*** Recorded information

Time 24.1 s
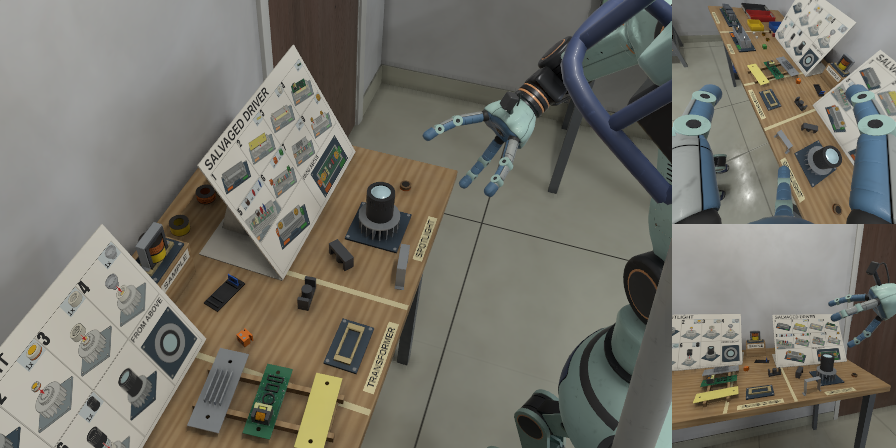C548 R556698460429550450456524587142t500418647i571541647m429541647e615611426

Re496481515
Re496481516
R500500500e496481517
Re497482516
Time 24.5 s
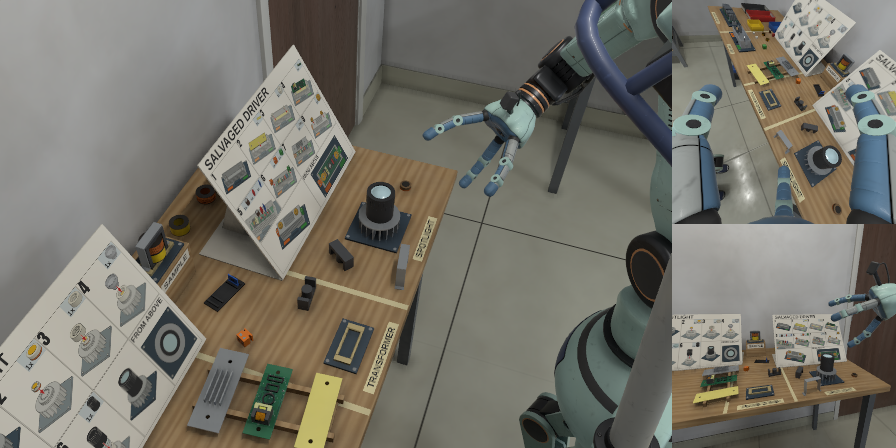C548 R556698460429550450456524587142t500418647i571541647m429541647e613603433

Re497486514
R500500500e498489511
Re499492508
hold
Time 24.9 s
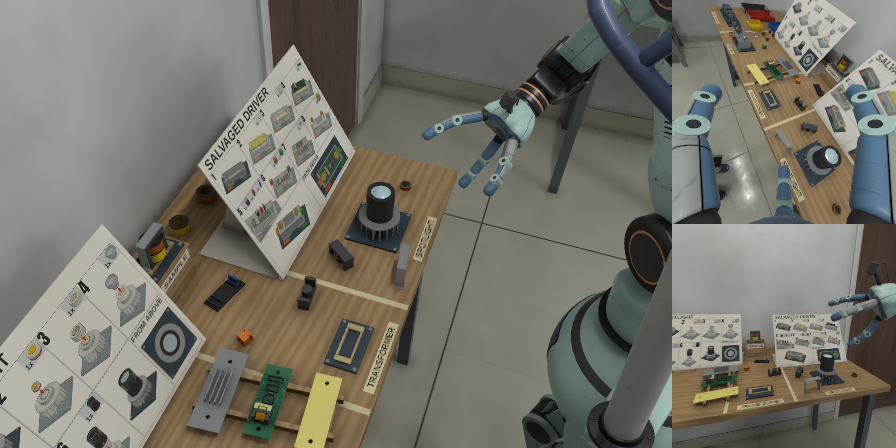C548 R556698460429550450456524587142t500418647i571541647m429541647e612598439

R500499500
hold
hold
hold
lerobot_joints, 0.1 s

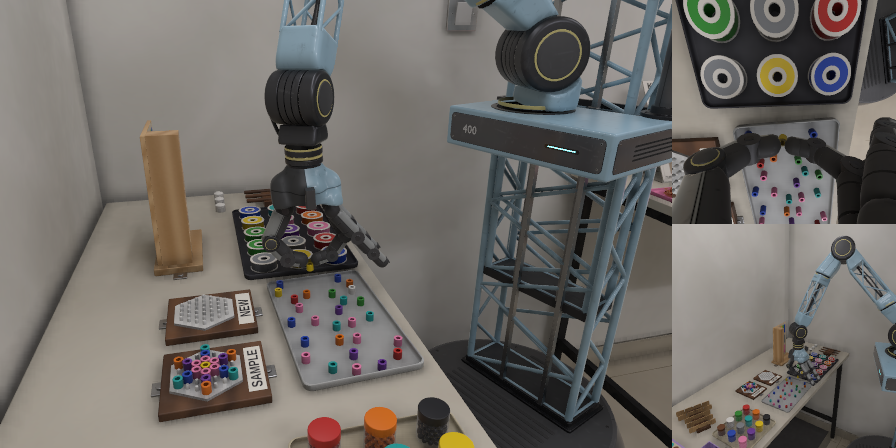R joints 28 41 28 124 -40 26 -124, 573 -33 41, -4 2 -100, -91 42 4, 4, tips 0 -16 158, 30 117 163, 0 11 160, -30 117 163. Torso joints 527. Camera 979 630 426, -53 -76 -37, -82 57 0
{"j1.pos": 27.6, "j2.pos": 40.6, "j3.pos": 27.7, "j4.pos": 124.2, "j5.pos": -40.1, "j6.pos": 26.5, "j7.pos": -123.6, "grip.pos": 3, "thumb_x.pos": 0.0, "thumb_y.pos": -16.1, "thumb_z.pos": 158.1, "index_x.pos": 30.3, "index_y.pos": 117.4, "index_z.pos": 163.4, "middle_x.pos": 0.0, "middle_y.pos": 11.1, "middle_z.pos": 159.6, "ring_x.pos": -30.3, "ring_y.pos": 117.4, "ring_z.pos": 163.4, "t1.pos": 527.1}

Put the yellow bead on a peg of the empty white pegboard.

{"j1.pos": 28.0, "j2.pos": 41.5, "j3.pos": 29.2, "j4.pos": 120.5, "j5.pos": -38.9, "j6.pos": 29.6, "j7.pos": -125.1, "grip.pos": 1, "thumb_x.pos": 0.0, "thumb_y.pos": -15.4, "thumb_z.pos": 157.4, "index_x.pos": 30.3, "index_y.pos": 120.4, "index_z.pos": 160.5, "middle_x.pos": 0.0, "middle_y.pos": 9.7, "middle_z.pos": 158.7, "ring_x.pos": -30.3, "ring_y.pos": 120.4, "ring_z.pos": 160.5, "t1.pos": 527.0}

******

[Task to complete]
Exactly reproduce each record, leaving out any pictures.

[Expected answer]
Time 24.1 s
C548 R556698460429550450456524587142t500418647i571541647m429541647e615611426

Re496481515
Re496481516
R500500500e496481517
Re497482516
Time 24.5 s
C548 R556698460429550450456524587142t500418647i571541647m429541647e613603433

Re497486514
R500500500e498489511
Re499492508
hold
Time 24.9 s
C548 R556698460429550450456524587142t500418647i571541647m429541647e612598439

R500499500
hold
hold
hold
lerobot_joints, 0.1 s

R joints 28 41 28 124 -40 26 -124, 573 -33 41, -4 2 -100, -91 42 4, 4, tips 0 -16 158, 30 117 163, 0 11 160, -30 117 163. Torso joints 527. Camera 979 630 426, -53 -76 -37, -82 57 0
{"j1.pos": 27.6, "j2.pos": 40.6, "j3.pos": 27.7, "j4.pos": 124.2, "j5.pos": -40.1, "j6.pos": 26.5, "j7.pos": -123.6, "grip.pos": 3, "thumb_x.pos": 0.0, "thumb_y.pos": -16.1, "thumb_z.pos": 158.1, "index_x.pos": 30.3, "index_y.pos": 117.4, "index_z.pos": 163.4, "middle_x.pos": 0.0, "middle_y.pos": 11.1, "middle_z.pos": 159.6, "ring_x.pos": -30.3, "ring_y.pos": 117.4, "ring_z.pos": 163.4, "t1.pos": 527.1}

Put the yellow bead on a peg of the empty white pegboard.

{"j1.pos": 28.0, "j2.pos": 41.5, "j3.pos": 29.2, "j4.pos": 120.5, "j5.pos": -38.9, "j6.pos": 29.6, "j7.pos": -125.1, "grip.pos": 1, "thumb_x.pos": 0.0, "thumb_y.pos": -15.4, "thumb_z.pos": 157.4, "index_x.pos": 30.3, "index_y.pos": 120.4, "index_z.pos": 160.5, "middle_x.pos": 0.0, "middle_y.pos": 9.7, "middle_z.pos": 158.7, "ring_x.pos": -30.3, "ring_y.pos": 120.4, "ring_z.pos": 160.5, "t1.pos": 527.0}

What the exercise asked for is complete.